A lot of what we'll be doing in this course is interpreting data. And one of the most important ways to do that is by taking that data and visualizing it with a chart or a graph of some sort. Now, unfortunately, there are many different types of graphs, and they all display numbers of observations, which is a word called frequency that's really important, versus different types of data. And all these charts and graphs have their own strengths and weaknesses. So, what I want to do in this video is give you a general overview as to the most important charts and graphs that you should know.
And then later on, we'll talk about each one of these in a little bit more detail. So let's go ahead and get started here. We're going to be talking about how we visualize different types of data. Alright? So I mentioned that there are two different types.
And basically, the first one is called qualitative or sometimes called categorical data. This is where the observations, the things that you're measuring, are names or labels and not numbers. So, for example, if I grab a group of people and ask what their eye colors are or their nationalities, I can't attach numbers to those things. Those are just categories or labels. So, let's talk about the two different types of charts that are most important and most common.
The first one is probably something you've seen before. It's called a bar chart. This is essentially where you're measuring the number of observations on the y-axis by these vertical bars, and then the categories are on the x-axis. And in the bar charts, the bars can be arranged somewhat randomly, but, essentially, the higher the bar, the higher the frequency. Alright?
If you ever hear something called a Pareto chart, all you have to know is that it's essentially a special type of bar chart in which the bars are now arranged not randomly, but in descending order. So here, it's basically just sorted. So it's the same data, except now you can see here more clearly what the two most important or more significant categories are, which are brown and hazel eyes. So that's what a bar chart and Pareto chart are. Let's move on to another one that, again, you're probably familiar with, you've seen before, which is called a pie chart.
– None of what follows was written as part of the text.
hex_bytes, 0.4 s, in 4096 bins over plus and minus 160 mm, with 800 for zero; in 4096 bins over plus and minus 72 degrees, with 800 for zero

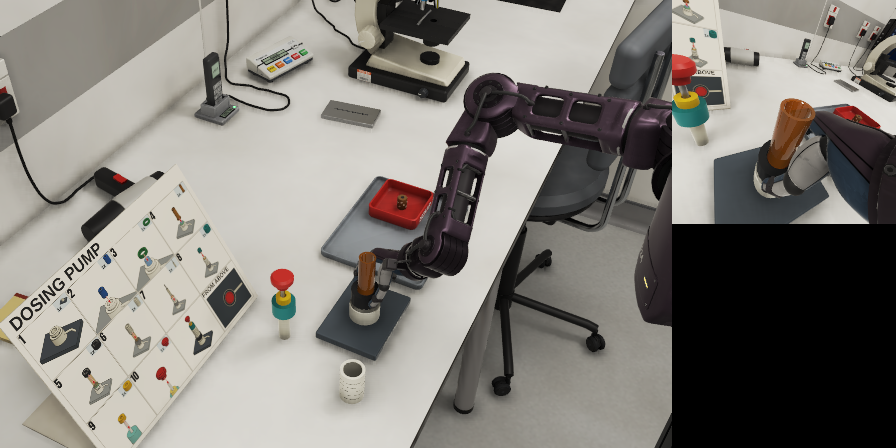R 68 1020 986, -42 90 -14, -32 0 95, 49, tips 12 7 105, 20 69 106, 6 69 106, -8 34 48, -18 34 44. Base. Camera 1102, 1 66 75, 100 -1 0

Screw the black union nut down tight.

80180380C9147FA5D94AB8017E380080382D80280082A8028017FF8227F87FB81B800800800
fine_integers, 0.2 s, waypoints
So now, for example, let's grab a group of people and ask what their nationalities are, and I'll get four answers, USA, China, Canada, and India. And I want to know not how many observations or frequencies, but I want to know basically what percentage of the total those categories make up. That's what a pie chart is really helpful for. So pie charts show data as percents of a total. And basically, the bigger the wedge of the pie, the bigger the percent.
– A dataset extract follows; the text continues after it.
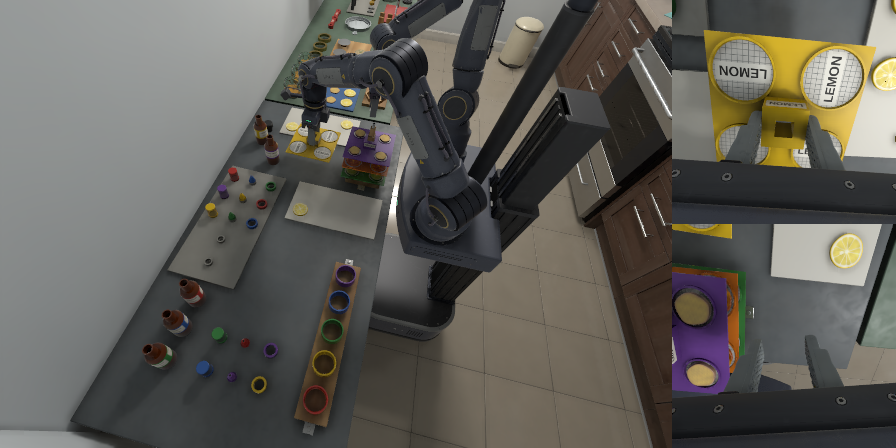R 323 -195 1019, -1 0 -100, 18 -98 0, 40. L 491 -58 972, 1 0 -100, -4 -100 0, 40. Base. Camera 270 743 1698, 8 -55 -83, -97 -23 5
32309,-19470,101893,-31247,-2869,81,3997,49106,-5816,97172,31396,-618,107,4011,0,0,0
So both of these types of charts basically just use size to measure the amount of data, just in slightly different ways. Bar charts tend to use these things as numbers, where pie charts will always express these things as percentages or sometimes called proportions. Alright? So let's move on to the second type of data, which is not qualitative or categorical. It's called quantitative data.
This is where the observations, the things that you're measuring, are not names or labels, but they're actually numerical. So that's what quantitative data is. This is if I grab a group of students and I ask what their test scores are or I measure their heights. These are things that I can attach numbers to, like I got a 70 on my test or a 90 or I'm sixty-four inches tall or something like that. All right?
So the two most important types of graphs and charts are called histograms and frequency polygons and then stem plots. A histogram is essentially just a bar graph for quantitative data. So it's the same idea. You're going to measure frequency that's on the y-axis. The height of the bar measures the frequency, except now the classes on the x-axis are numbers instead of categories.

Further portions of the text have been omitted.